A: In my opinion, this strategy can be used by FX/CFD Brokers only as a temporary promotion because it is tough to maintain it in a longer perspective. Usually, the costs associated with offering stocks are relatively high. They concern market data, exchange and settlement fees or connectivity fees. Some fintech companies, like Robinhood, applied such a strategy. Still, they make a profit rather on selling clients’ trading information to other companies, which cannot be compliant with the law, especially in the European Union. Some more prominent Brokers can bear the costs of shares trading for the clients, counting that it will still bring profits on other types of instruments. It can be a good but also risky strategy if the company will attract too many clients interested only in trading shares.
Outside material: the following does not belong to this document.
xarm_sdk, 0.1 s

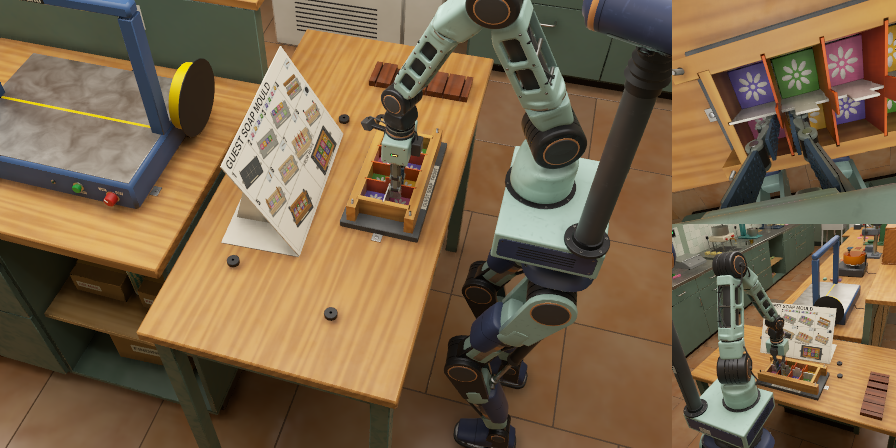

The other way of making such offers sustainable is to hide the costs in the spread as markup; then most clients will not be aware that they are paying any commission to the Brokers.
Q: As a liquidity provider, do you think there is more place in the FX/CFD industry for other instruments linked to traditional financial markets? Looks like the options never gained popularity among FX/CFD traders. Are there any other instruments outside of our industry that could potentially be used and offered to FX/CFD traders?
A: We believe that clients prefer simplicity and transparency, so the more sophisticated the product is, the less attention it will get. In other words, adding new, complicated products won’t make any sense as clients will treat it only as a bonus. Some Brokers even invent entirely new instruments which are either synthetic or randomly generated. Still, if there is no exact reference to the market, clients will not feel safe trading those instruments. I think that FX Brokers should invest more in crypto instruments and offer, for example, a set of indices based on cryptocurrencies and less popular coins. It is also worth noting that the Brokers did not adopt instruments based on CDS (Credit-Default-Swaps). Although, in my opinion, they could attract quite an interest among clients, especially in times of turmoils on specific markets.
Q: Which sectors of trading(fx, crypto, commodities, stocks/indices) do you consider to be the most important in the nearest 2-3 years. Where will most of the retail trading take place in your opinion?
A: From our observations, we can see that the popularity of specific asset classes heavily depends on the region. We see that Middle-East, India or South-East Asia is mostly interested in trading FX, precious metals and energy products. By contrast, investors in Europe, South America and Africa like to trade indices and a wide range of commodities, which usually have higher volatility than FX instruments. Also, crypto leveraged products are gaining popularity. From the other side, more and more crypto exchanges enter the leveraged market because they notice a certain trend among investors and seek the occasion to increase their trading volumes and profits. We think that crypto exchanges can at some point become real competition for FX Brokers because they can easily increase their product range by adding instruments used only by FX Brokers so far. On the other hand, we don’t see trading stocks as the main product, as it requires a lot of technical and legal resources to manage, and many specialized brokerage houses are offering them in much better condition.